While studying the geometric distribution, the most perplexing and confusing aspect is the differing explanations across textbooks, blogs, and wikis. Some sources mention the mean as $\displaystyle {{1} \over {p}} $, while others use $\displaystyle {{1-p} \over {p}}$.

This discrepancy arises because there are two ways to define the geometric distribution. The probability mass function of the geometric distribution $\text{Geo}(p)$ is defined either as $$ p_{1}(x) = p(1-p)^{x-1} , x= 1,2,3,\cdots $$ or $$ p_{2}(x) = p(1-p)^{x} , x= 0,1,2,\cdots $$. The expectation is determined by the probability mass function, using $p_{1}$ results in $\displaystyle {{1} \over {p}}$, and using $p_{2}$ results in $\displaystyle {{1-p} \over {p}}$.

Upon examining the probability mass functions, one can see there is no fundamental difference between the two definitions; it merely depends on whether one starts counting from $1$ or from $0$. Considering the intuitive definition of the geometric distribution, whether one is interested in the number of trials until a ‘success’ occurs, or the number of failures before the first success boils down to two perspectives.
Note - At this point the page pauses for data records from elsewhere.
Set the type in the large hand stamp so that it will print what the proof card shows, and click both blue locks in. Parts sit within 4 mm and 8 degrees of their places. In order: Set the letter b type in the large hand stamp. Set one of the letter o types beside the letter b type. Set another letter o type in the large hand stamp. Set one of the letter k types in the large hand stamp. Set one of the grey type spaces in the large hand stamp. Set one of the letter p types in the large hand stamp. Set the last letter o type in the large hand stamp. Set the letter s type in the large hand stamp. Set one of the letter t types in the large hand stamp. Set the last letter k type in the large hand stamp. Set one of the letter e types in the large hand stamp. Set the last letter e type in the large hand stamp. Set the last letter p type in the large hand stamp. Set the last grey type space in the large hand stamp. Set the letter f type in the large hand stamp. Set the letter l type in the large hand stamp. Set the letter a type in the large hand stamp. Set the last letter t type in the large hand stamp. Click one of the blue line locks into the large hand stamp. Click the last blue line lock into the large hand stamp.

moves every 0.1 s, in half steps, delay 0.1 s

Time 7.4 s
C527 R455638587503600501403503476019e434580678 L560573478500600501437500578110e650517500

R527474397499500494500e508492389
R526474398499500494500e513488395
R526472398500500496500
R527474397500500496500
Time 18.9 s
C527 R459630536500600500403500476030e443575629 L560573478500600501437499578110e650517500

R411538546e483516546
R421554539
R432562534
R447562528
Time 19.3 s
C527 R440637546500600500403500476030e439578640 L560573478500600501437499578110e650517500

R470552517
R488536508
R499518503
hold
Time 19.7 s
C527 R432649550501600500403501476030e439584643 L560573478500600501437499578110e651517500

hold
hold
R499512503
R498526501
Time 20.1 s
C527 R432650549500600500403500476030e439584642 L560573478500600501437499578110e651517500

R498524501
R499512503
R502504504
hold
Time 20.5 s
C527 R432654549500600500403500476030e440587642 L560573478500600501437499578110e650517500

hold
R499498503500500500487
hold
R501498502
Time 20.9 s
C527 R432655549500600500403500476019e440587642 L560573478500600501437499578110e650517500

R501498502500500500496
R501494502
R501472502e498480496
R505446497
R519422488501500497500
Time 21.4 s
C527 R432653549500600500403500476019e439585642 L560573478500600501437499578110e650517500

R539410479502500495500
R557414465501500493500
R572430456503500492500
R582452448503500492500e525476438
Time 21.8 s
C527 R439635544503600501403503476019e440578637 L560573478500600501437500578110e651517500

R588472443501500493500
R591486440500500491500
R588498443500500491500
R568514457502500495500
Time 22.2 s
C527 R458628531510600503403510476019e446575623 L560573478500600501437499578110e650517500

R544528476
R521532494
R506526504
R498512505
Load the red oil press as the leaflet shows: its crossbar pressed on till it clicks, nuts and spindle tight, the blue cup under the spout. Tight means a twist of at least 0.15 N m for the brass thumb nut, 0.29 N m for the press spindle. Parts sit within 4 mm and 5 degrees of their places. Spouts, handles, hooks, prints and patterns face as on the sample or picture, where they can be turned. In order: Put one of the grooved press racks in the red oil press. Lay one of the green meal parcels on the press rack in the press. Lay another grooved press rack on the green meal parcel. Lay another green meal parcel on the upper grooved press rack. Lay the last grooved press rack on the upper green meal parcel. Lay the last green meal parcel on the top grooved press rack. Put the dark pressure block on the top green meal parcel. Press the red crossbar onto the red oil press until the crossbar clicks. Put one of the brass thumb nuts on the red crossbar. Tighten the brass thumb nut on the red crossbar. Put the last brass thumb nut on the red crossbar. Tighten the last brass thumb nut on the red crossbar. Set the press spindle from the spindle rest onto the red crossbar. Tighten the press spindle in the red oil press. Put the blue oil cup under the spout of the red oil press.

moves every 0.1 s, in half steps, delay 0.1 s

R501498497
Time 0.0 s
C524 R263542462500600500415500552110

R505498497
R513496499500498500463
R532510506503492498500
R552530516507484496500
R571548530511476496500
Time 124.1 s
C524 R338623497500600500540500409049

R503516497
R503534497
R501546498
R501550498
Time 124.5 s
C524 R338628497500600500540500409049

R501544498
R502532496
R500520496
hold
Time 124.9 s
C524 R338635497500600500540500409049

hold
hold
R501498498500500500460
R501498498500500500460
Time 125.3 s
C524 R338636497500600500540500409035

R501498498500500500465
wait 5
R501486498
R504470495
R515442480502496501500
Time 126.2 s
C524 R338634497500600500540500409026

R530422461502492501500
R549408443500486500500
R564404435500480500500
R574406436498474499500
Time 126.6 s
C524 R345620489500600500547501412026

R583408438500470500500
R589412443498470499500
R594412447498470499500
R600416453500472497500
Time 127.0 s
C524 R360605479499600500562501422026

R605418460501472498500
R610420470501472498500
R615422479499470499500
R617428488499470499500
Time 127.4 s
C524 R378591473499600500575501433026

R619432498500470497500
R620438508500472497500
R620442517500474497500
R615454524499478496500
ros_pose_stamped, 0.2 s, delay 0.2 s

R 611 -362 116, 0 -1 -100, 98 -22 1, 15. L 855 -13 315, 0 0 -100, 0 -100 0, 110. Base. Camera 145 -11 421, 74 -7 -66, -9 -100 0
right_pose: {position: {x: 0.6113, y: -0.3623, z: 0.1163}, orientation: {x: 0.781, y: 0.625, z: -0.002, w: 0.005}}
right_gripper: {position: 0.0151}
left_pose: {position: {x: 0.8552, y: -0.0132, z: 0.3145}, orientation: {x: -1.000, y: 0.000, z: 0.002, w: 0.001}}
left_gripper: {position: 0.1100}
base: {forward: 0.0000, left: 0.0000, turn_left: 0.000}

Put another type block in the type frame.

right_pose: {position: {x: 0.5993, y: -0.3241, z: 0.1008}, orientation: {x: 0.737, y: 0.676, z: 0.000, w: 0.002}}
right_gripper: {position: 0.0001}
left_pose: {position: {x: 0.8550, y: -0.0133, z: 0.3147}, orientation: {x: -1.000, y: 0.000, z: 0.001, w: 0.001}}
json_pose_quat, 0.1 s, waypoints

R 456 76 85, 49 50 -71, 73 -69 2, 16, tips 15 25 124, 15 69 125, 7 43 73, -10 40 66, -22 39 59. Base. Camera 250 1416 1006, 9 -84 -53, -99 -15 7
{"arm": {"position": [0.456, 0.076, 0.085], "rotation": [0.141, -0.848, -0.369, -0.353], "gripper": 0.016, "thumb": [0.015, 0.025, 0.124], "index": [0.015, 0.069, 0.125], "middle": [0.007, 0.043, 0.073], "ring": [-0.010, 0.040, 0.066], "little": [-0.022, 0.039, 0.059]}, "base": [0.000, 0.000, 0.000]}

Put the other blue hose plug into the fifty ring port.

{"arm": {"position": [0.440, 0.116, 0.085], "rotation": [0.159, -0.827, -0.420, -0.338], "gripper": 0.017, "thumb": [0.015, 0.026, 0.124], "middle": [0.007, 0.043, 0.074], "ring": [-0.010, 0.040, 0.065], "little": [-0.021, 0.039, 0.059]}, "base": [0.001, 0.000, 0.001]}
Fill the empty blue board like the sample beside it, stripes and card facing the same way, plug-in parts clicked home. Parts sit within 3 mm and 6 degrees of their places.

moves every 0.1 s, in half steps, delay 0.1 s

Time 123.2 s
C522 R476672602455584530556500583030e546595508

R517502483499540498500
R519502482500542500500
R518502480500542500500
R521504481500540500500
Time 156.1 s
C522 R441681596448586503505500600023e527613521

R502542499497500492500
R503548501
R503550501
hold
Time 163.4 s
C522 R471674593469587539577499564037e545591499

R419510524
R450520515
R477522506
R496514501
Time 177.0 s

If success occurs on the first trial, the number of trials would be $1$, and the number of failures would be $0$.

Moreover, since the geometric distribution possesses the memoryless property, it can be utilized in survival analysis. If an event is considered a ‘failure’, one might be interested in how many times it withstands failure before occurring. In such cases, it makes sense to count the number of ‘failures’.

Ultimately, choosing a particular probability mass function depends on the subject of interest, convenience, and convention. It’s best not to overthink it and simply use whichever you prefer.